Data were analyzed with Prism 6.0 (GraphPad Software, USA). Student’s t test (two tailed) were performed between two groups and one-way analysis of variance (ANOVA) followed by Tukey post hoc test was performed for multiple comparison. P < 0.05 was considered significantly different. Data represented triplicates as mean ± standard deviation (SD).

Results

Expression of miR-221 in hRMEC was high while that of SIRT1 was low in high glucose condition

To evaluate miR-221 and SIRT1 level in hRMEC under HG treatment, hRMEC were cultured under NG or HG condition for 48 h. The mRNA level was detected by qRT-PCR analysis and protein level was detected by Western blot analysis. The miR-221 level in cells of HG group was significantly upregulated compared to NG group (Fig. 1a). Both mRNA level and protein level were dramatically suppressed by HG treatment compared with NG group (Fig. 1b, c). We thus conclude that HG could cause miR-221 upregulation and SIRT1 downregulation in hRMEC.

Fig. 1
figure1

Expression of miR-221 in hRMEC was high while that of SIRT1 was low in high glucose condition. a: Detection of the expression of miR-221 in hRMEC under NG and HG conditions by qRT-PCR. (** indicates P < 0.01). b: Detection of SIRT1 mRNA expression in hRMEC under NG and HG conditions by RT-PCR. (* indicates P < 0.05). c: Detection of SIRT1 protein expression in hRMEC under NG and HG conditions by WB assay. Full-length blots are presented in Supplementary Figure 1C. Statistical analysis of relative SIRT1 expression level was conveyed and displayed in columns (* indicates P < 0.05). GAPDH served as loading control

MiR-221 aggravated HG-induced apoptosis in hRMEC cells

We next tried to evaluate whether miR-221 could affect cell viability and apoptosis of hRMEC. Mimics or inhibitor of miR-221 were successfully transfected into hRMEC and miR-221 level were detected by qRT-PCR (Fig. 2a).
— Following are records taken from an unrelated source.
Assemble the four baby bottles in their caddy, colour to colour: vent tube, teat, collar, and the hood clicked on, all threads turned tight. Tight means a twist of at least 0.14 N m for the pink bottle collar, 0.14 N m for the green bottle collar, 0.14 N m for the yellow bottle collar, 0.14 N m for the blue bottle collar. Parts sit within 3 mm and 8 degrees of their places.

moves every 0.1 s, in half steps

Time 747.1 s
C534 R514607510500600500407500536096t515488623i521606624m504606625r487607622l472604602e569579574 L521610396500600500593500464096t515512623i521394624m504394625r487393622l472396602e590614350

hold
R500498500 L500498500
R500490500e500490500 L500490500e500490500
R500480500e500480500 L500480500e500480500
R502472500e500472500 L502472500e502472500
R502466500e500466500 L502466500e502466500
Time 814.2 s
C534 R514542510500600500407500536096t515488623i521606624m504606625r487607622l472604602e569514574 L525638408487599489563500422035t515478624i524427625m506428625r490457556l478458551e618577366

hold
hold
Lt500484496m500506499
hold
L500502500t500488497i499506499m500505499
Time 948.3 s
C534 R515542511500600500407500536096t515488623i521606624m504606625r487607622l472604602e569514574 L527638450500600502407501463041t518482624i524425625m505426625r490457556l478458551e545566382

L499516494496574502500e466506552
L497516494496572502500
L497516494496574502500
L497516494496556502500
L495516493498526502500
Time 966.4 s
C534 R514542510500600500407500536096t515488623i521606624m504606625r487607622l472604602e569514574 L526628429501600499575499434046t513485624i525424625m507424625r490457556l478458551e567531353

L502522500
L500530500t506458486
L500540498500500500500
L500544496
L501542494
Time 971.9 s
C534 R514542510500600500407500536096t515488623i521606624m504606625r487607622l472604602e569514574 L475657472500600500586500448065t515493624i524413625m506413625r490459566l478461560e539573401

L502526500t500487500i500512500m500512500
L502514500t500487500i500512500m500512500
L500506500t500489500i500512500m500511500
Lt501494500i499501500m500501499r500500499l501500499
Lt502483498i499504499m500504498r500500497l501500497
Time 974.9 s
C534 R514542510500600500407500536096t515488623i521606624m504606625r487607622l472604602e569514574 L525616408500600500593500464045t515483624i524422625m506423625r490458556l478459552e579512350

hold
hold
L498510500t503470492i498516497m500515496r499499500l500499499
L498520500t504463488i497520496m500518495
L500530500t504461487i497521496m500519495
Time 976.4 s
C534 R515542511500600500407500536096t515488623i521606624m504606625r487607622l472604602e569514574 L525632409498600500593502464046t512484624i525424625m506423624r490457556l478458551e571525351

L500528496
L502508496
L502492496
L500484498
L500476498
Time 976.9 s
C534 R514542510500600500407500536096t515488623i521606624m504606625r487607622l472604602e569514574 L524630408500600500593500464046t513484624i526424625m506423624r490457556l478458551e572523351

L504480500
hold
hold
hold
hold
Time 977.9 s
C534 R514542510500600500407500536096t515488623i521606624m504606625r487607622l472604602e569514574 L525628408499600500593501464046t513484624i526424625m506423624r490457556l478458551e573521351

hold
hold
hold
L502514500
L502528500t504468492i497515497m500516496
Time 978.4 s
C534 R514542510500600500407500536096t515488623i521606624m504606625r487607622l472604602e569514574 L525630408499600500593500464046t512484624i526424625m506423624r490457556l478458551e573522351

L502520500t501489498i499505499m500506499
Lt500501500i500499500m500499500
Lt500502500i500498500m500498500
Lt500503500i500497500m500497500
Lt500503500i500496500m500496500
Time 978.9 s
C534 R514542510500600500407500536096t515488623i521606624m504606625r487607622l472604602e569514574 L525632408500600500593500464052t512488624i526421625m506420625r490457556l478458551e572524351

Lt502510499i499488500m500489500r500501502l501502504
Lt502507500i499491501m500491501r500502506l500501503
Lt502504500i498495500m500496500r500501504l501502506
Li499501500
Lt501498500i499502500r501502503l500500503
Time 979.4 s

Cell viability was then detected by MTT assay. Over expression of miR-221 inhibited viability while miR-221 inhibitor alleviated HG induced viability inhibition (Fig. 2b). We also detected apoptosis of these cells. miR-221 overexpression significantly promoted apoptosis of hRMEC and the apoptosis rate was approximately 32% in miR-221 mimics group, while miR-221 inhibitor inhibited HG included apoptosis and the apoptosis rate was only approximately 11%. The apoptosis rate in control group, mimics NC group and inhibitor NC groups were similar to each other (approximately 18, 19 and 21%, respectively) (Fig. 2c and d). Apoptosis marker proteins were then detected by Western Blot to validate these finding. Apoptotic protein cleaved-caspase3 and Bax were significantly upregulated while anti-apoptotic protein Bcl-2 was downregulated in the miR-221 mimics group. Meanwhile, opposite results were observed in miR-221 inhibitor groups, where miR-221 inhibitor downregulated expression of cleaved caspase-3 and Bax while upregulating Bcl-2 (Fig. 2e). All these results taken together indicated that miR-221 could facilitate HG induced apoptosis in hRMEC.

Fig. 2
figure2

MiR-221 aggravates HG-induced apoptosis in hRMEC cells. a: qRT-PCR analysis of miR-221 level in hRMEC transfected with miR-221 mimics or inhibitor as indicated. (** indicates P < 0.01; *** indicates P < 0.001). b: MTT analysis of viability of HG included hRMEC transfected with miR-221 mimics or inhibitor as indicated. (* indicates P < 0.05; ** indicates P < 0.01). c: Apoptosis analysis of HG included hRMEC transfected with miR-221 mimics or inhibitor as indicated by FACS. d: Statistical analysis of FACS results in c. (* indicates P < 0.05; ** indicates P < 0.01). e: WB detection of cleaved-caspase 3, Bcl-2 and Bax expression in hRMEC transfected with miR-221 mimics or inhibitor as indicated. Full-length blots are presented in Supplementary Figure 2E. Statistical analysis of relative expression was conveyed and displayed in columns. (* indicates P < 0.05; ** indicates P < 0.01)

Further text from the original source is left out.